Closed Septercius closed 8 months ago

Septercius commented 8 months ago

Description

I'm trying to use the source generation capabilities of System.Text.Json to serialize and deserialize a type that contains an instance of the KeyedCollection<,> class. The documentation (https://learn.microsoft.com/en-us/dotnet/standard/serialization/system-text-json/supported-collection-types) states that this is not a fully supported type (specifically, non-string key types), but it does appear to work without problem when not using source generation (so long as I use JsonObjectCreationHandling.Populate), and I get the expected results.

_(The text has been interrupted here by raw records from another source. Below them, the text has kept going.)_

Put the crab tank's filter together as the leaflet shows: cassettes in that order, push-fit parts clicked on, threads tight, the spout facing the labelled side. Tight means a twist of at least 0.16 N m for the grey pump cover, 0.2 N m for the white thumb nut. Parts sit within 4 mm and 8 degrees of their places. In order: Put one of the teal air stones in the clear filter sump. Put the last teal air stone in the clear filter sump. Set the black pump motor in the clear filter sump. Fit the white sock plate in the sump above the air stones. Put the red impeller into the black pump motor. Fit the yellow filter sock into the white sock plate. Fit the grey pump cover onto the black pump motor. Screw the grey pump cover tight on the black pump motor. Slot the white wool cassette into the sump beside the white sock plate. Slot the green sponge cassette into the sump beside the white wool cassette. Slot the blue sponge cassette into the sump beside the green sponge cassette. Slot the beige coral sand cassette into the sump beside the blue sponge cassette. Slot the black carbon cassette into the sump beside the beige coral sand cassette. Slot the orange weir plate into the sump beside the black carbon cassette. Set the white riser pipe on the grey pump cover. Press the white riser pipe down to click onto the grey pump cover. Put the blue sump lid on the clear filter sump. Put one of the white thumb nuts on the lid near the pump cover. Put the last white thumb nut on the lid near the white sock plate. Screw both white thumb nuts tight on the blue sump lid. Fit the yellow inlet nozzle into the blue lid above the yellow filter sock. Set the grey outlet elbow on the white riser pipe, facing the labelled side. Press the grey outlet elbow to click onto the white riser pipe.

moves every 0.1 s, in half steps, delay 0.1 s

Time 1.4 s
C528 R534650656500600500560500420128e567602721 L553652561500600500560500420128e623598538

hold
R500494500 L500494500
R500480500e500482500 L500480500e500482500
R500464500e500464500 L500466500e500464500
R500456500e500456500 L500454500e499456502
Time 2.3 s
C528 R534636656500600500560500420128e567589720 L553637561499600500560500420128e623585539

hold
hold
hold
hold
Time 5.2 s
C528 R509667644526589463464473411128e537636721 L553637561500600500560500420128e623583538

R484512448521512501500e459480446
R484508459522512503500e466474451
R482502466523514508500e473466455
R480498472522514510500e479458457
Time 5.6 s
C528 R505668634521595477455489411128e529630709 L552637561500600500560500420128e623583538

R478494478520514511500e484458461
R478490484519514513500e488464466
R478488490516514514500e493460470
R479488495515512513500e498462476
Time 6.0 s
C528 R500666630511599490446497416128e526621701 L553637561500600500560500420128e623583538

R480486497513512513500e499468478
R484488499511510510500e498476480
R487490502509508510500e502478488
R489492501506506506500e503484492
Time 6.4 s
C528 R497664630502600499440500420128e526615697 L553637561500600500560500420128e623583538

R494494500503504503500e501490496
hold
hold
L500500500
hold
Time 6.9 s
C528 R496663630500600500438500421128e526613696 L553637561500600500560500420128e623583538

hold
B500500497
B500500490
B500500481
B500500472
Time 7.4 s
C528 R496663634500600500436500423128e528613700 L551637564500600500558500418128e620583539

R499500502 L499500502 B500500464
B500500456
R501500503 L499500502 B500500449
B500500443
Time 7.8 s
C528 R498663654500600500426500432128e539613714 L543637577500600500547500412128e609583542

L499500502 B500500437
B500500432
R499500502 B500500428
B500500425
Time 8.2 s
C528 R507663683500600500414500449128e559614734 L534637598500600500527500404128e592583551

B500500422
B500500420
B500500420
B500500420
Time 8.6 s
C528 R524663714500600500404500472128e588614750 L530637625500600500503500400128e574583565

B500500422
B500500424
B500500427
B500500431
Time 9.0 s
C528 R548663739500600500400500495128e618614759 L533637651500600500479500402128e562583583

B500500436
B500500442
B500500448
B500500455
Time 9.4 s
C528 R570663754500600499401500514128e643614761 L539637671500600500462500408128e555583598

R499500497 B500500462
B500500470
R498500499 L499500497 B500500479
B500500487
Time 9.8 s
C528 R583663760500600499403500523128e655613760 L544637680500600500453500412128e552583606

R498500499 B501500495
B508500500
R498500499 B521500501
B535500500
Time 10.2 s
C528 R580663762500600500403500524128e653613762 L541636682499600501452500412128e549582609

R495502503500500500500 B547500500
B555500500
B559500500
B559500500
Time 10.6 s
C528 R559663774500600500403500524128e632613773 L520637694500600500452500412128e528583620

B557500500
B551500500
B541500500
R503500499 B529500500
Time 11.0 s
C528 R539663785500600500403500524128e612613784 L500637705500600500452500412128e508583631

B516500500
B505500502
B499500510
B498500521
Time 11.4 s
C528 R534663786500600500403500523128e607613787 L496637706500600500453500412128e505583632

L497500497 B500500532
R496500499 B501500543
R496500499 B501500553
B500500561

I then tried using the source generation using the same object, and this is failing with a "The given key '0' was not present in the dictionary" error. Looking at the generated code, it's iterating through the collection using a standard for loop, and accessing the items in the collection by index, which doesn't work with KeyedCollection<,> as the indexer requires a key.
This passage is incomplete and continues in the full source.